Alle tot nu genoemde woorden (met uitzondering van datisme) zijn officieel goedgekeurd, d.w.z. ze komen voor in twaalfde druk van Van Dale (1992). Er doen er echter vast veel meer de ronde, die niet vastgelegd zijn. Weliswaar wordt Reviaans vermeld in Van Dale (met de weinig verhelderende uitleg `in de stijl van de schrijver G. (K. van het) Reve: reviaanse somberheid’) en ook in het Homo-erotisch woordenboek (Amsterdam, 1988) van Arendo Joustra: ‘in de stijl van de schrijver Gerard Reve. Typische reviaanse woorden en uitdrukkingen zijn: beroeren, ‘n man, de ware liefde valt van achteren aan, geheime opening’.

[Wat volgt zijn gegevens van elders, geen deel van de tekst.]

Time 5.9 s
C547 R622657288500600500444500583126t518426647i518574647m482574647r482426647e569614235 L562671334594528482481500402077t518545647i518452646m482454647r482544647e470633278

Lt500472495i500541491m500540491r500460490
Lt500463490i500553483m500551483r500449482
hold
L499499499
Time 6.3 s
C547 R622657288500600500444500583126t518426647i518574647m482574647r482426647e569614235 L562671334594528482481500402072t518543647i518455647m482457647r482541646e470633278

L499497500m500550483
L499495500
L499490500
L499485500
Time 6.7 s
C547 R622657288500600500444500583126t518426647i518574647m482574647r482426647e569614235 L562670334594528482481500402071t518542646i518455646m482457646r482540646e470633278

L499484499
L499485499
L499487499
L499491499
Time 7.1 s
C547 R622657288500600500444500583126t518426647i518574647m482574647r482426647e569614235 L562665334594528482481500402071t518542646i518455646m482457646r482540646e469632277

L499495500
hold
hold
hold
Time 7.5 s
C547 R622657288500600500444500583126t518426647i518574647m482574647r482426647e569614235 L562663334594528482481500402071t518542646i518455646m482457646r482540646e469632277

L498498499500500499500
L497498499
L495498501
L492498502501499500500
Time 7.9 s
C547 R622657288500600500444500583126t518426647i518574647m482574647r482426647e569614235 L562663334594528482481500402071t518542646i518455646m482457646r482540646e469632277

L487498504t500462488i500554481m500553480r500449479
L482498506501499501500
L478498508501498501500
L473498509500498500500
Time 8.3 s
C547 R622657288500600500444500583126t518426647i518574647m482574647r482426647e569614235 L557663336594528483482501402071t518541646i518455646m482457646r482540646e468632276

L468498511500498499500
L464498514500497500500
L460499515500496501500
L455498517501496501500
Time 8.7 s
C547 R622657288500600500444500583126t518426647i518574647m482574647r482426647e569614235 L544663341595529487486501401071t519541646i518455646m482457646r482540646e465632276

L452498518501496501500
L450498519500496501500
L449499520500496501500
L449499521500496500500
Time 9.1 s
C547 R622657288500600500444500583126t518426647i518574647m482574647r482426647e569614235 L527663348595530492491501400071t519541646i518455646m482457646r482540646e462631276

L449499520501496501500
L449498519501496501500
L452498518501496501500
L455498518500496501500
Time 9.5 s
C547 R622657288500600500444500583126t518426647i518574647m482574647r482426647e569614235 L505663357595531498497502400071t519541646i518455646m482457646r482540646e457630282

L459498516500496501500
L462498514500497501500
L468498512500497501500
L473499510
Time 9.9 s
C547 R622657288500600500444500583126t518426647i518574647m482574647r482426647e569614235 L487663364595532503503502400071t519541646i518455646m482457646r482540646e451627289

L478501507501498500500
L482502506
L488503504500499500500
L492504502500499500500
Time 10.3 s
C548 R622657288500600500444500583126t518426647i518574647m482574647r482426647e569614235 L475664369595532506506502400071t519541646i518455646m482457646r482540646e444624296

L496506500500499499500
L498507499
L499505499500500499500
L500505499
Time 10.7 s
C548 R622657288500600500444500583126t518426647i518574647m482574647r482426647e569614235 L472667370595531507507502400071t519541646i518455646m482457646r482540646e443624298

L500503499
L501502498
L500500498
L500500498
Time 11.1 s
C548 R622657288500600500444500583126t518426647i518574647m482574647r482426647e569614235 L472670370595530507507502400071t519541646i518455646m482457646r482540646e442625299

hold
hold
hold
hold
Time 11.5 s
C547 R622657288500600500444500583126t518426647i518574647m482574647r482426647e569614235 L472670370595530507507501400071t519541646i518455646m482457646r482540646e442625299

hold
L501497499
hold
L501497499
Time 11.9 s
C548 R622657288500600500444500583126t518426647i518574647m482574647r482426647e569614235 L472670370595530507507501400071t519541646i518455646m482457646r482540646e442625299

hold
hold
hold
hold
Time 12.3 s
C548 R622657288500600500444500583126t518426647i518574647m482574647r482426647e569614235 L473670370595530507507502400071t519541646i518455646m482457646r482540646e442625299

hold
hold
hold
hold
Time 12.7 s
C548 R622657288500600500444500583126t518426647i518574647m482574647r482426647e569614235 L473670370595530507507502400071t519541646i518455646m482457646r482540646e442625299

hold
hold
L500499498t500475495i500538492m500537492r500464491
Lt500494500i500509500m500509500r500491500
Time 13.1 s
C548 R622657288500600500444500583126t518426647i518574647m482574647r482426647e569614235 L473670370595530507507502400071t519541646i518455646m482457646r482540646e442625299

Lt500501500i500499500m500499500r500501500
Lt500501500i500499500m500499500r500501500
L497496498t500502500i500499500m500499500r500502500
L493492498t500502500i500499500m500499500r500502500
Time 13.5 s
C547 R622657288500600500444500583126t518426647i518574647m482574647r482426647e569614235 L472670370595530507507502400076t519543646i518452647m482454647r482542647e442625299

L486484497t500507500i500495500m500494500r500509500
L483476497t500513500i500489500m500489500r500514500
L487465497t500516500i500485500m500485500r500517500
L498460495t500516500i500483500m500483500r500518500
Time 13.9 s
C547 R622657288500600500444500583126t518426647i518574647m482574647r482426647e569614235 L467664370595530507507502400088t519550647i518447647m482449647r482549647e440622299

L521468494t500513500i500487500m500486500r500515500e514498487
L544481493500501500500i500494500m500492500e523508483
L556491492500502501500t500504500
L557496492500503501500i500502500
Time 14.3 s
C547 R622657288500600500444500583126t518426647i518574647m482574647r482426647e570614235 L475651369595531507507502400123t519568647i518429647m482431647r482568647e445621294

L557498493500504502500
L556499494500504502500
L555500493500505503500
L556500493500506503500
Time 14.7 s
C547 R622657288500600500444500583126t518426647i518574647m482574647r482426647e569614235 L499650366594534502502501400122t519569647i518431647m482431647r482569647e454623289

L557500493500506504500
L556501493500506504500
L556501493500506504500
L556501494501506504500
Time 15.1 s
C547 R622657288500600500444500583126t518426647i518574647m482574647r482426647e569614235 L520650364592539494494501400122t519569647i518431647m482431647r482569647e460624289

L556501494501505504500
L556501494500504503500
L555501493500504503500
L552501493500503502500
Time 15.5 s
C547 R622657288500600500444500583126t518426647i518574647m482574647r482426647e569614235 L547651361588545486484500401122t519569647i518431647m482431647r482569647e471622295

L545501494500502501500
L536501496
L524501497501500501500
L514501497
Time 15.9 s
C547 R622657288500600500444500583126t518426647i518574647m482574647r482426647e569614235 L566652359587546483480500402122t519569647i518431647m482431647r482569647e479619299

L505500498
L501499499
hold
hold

Persoonlijk stel ik me bij reviaanse somberheid iets anders voor, maar belangrijker is dat in beide woordenboeken niets te vinden is over het voor het werk van deze schrijver zo relevante revisme en de revistische liefde, d.w.z. die waarbij de revist genot ontleent aan het toekijken hoe het object van zijn liefde zijn lusten botviert op een derde, doorgaans een onweerstaanbaar aantrekkelijke jongeling in strakke spijkerbroek.
En nu we toch in de literair-homoseksuele hoek verwijlen, Andreas Burnier heeft haar naam geleend aan het burniertje, volgens Lesbiaans, Lexicon van de lesbotaal (Amsterdam, 1991) van Hanneke Kunst en Xandra Schutte, een ‘jongensachtige lesbienne, keurig in het pak gestoken. Naar de verschijning van de schrijfster Andreas Burnier, die steevast gekleed gaat in herenkostuums van de uitmuntendste kwaliteit’. Daarnaast vermeldt het boek nog het mini-burniertje en definieert het ‘meneertje’ als ‘een soort Burnier in zakformaat’. Hierbij mag niet onvermeld blijven, dat sapphijn voor ‘aanhangster van de Griekse beginselen’ en sapphisch voor ‘lesbisch’ komen van Sappho, de dichteres die in de zesde eeuw voor Chr. leefde op het Griekse eiland Lesbos. Vandaar ook de term lesbisch.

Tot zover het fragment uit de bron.